“I live in a bubble,” someone told me the other day, referring to the fact that no one he knows would ever think of voting for Donald Trump.
“It’s going to be a very close election,” a pundit on Morning Joe said, “because it doesn’t matter who is running, we are a bitterly divided country.” I was astonished at the thought.
For months and months I comforted myself with the perspective that only 27% of the adult population is Republican, so when Trump was leading Primary polls with 18% I thought to myself, “Well, that’s 18% of 27%.” Even when he won a primary with 36% I continued to fractionalize the Trump portion. When one recent poll showed Trump with 41% of registered voters I heard myself saying, “Let’s see, only 75% of eligible voters are registered so that’s only 41% of 75%. Hmmm.”
Then, one morning this week, I was walking across the parking lot on my way to visit someone in the hospital and I watched a guy coming toward me who had just left the building. He was about six feet tall, rotund but solid with meaty somewhat muscular tattooed arms sticking out of his short sleeve tee shirt and leather vest. He had a goatee about the color of mine, and short-cropped hair about the color of mine. He was very tan from being outside and wore a scowl across his face as he lumbered through the parked cars. I heard myself say, “Ask him if he’s for Donald Trump.” To which I answered myself, “You idiot.”
So many of us do indeed live in social bubbles which we cohabitate with members of the same socio-economic, ethnic, racial, and religious groups. Even in densely populated cities that should be the great antidote for social bubblism, we find the neighborhood, or block, or even the apartment building where people like us live. Churches, which really ought to be the leaven that subverts bubblism from the inside out, are more often than not congregations of the like-minded and socially monocrome.
I tell couples that are preparing for marriage that the single-most important relationship skill is conflict resolution. To show them what I mean, I tell them that when married couples come to see me for counseling the presenting problem is very often “communication.” “We don’t talk any more,“ they say. But in fact, almost always it turns out that the issue is so many unresolved conflicts about issues big and small that to get into one is to get into them all, and so eventually nothing of consequence is discussed.
It seems to me that there are so many basic conflicts we haven’t truly, honestly, openly had as a society that we simply cannot get very far. We end up not talking to one another and retreating into our bubbles only to shout pejorative slogans out the window of Facebook and Twitter and other vehicles removed from a safe distance. Nothing gets resolved and instead of feeling one another’s pain, we steep in blame and resentment.
I don’t know the political solution to all of this, but I do know that the bubbles we live and work and play in are not only symptoms of the problem, they are actually sources of it. Segregation by race, class, ethnicity, sexuality, and where it is practiced gender, sows the seeds of our self-destruction. Somehow, some way, we need to pop the bubbles.

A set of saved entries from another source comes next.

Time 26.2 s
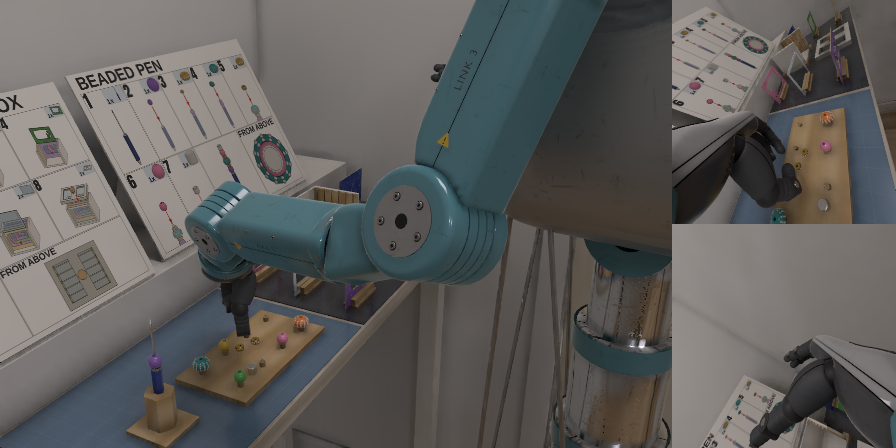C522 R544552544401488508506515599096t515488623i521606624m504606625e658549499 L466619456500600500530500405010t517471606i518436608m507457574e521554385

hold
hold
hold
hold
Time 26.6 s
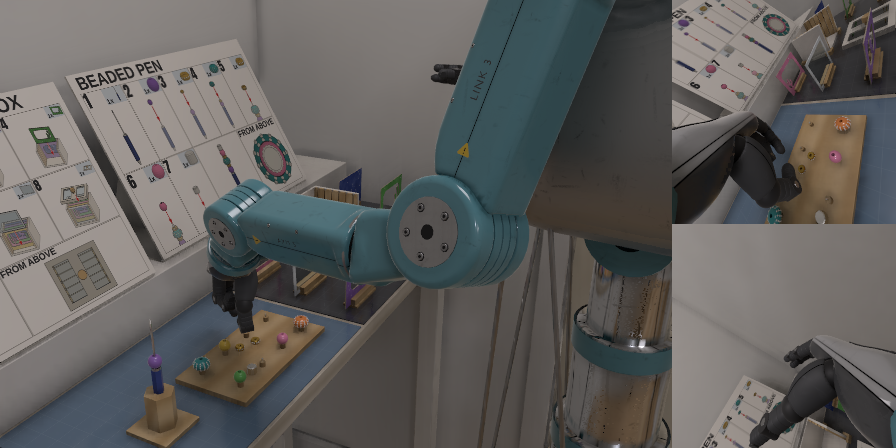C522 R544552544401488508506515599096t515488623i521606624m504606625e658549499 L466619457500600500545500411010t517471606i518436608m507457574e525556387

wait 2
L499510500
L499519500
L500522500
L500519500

on my way to Souper Lunch…..should I try to break some bubbles? At times, they “seem” to keep us so safe……………
Oh, you know it! They are safe. Pop ’em Nancy!
Oh my goodness – my bubble is air tight, more so since you left Buffalo, Cam (how’s that for blame shifting?).
nice.
So I think a couple of things:
1. Before you try getting out of your bubble, at least float among some other bubbles. Rarely does a person/God blow just one, so there are others up there you can float among and get used to the notion of diversity while staying protected. Then when you all hit the ground, maybe you can get togethe and understand how that a lot of bubbles landed can make the grass grow.
2. The old communication but. This always gets me because it’s always about talking not listening. The definition of communication should include both skills in an expansive way. If you want to talk freely to communicate, they you need to assume the discipline of listening freely and not just selectively. My observation is that there’s plenty of talking going around on problems but not very much serious and respectful and integrating listening.
End of my rant. thanks for this, cam.
Thanks for ranting back!
Cam…the suds are so clouded in Niagara Co. Right now that it is difficult to even “see a bubble”…much less “read one”!
Wow, that’s saying something! Goggles and a snorkel called for!